Ayuda familiar tras el paro

Ayuda familiar tras el paro

La ayuda familiar es un subsidio por desempleo que pueden solicitar algunas personas después de haber agotado la prestación contributiva (el paro).

Este subsidio está pensado para trabajadores que, tras terminar el paro, siguen sin empleo y tienen responsabilidades familiares, como cónyuge o hijos a cargo.

Su finalidad es ofrecer un apoyo económico temporal mientras la persona continúa inscrita como demandante de empleo y busca trabajo.

A diferencia del paro contributivo, esta ayuda tiene características distintas:

  • la cuantía suele ser fija, no depende del salario que se tenía antes
  • se deben cumplir determinados requisitos de ingresos
  • la situación familiar influye en el acceso al subsidio

Esto significa que no todas las personas que terminan el paro pueden solicitar esta ayuda. Es necesario cumplir varias condiciones relacionadas con la situación económica y familiar.


La ayuda familiar está dirigida principalmente a personas que se encuentran en una situación concreta: han agotado la prestación por desempleo y tienen familiares a su cargo.

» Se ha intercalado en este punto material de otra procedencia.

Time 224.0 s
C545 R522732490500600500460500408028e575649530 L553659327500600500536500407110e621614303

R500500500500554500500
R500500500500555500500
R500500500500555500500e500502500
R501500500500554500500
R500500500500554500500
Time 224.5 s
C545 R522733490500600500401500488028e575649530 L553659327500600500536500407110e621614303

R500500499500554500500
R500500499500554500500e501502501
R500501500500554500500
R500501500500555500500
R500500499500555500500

Algunos de los perfiles más habituales que pueden acceder a este subsidio son:

  • personas que han terminado de cobrar el paro
  • trabajadores que tienen cónyuge o hijos a cargo
  • personas cuyos ingresos familiares son bajos
  • desempleados que continúan inscritos como demandantes de empleo

Es importante entender que haber agotado el paro no garantiza automáticamente el acceso a esta ayuda.

Además de ese requisito, se tienen en cuenta factores como:

  • la situación familiar
  • los ingresos de la unidad familiar
  • el cumplimiento de obligaciones como demandante de empleo.

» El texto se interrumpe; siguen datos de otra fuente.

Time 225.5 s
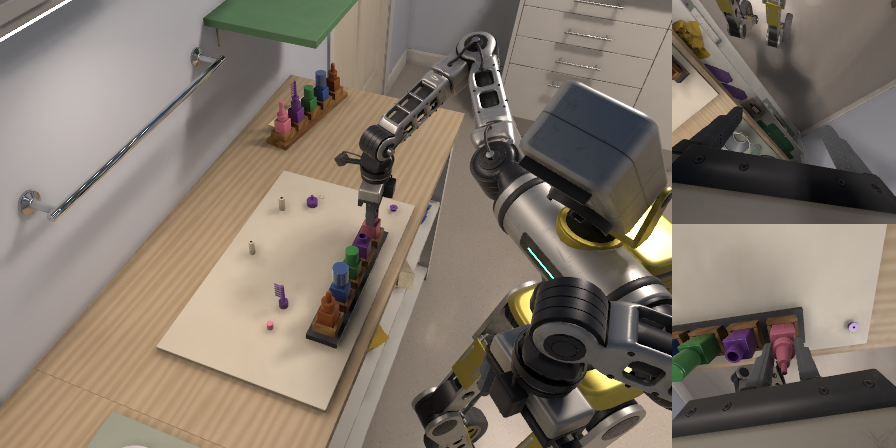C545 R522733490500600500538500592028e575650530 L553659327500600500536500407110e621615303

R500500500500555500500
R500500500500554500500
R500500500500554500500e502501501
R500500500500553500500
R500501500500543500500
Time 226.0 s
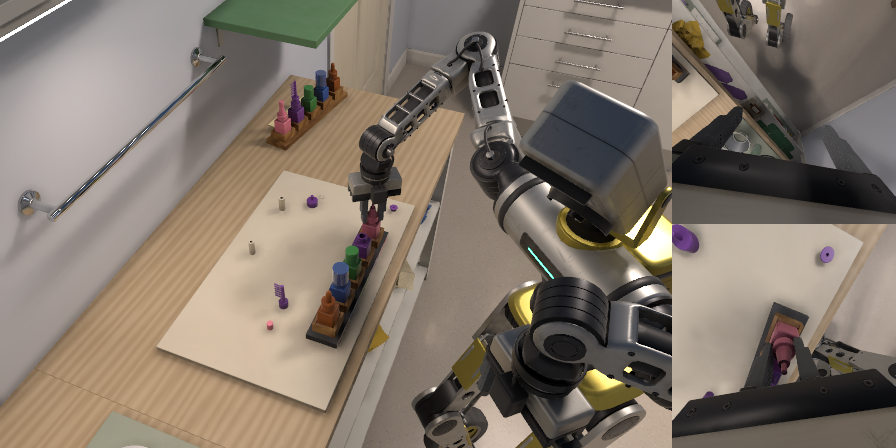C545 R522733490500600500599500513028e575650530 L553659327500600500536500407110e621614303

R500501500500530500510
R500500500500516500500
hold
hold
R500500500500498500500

Uno de los puntos que más dudas genera al solicitar esta ayuda es qué se entiende exactamente por responsabilidades familiares.

En general, se considera que una persona tiene responsabilidades familiares cuando tiene a su cargo:

  • cónyuge que depende económicamente del solicitante
  • hijos menores de edad
  • hijos mayores con discapacidad en determinadas circunstancias.

Además, para que se reconozca esta situación, los ingresos totales de la unidad familiar no deben superar determinados límites establecidos por la normativa.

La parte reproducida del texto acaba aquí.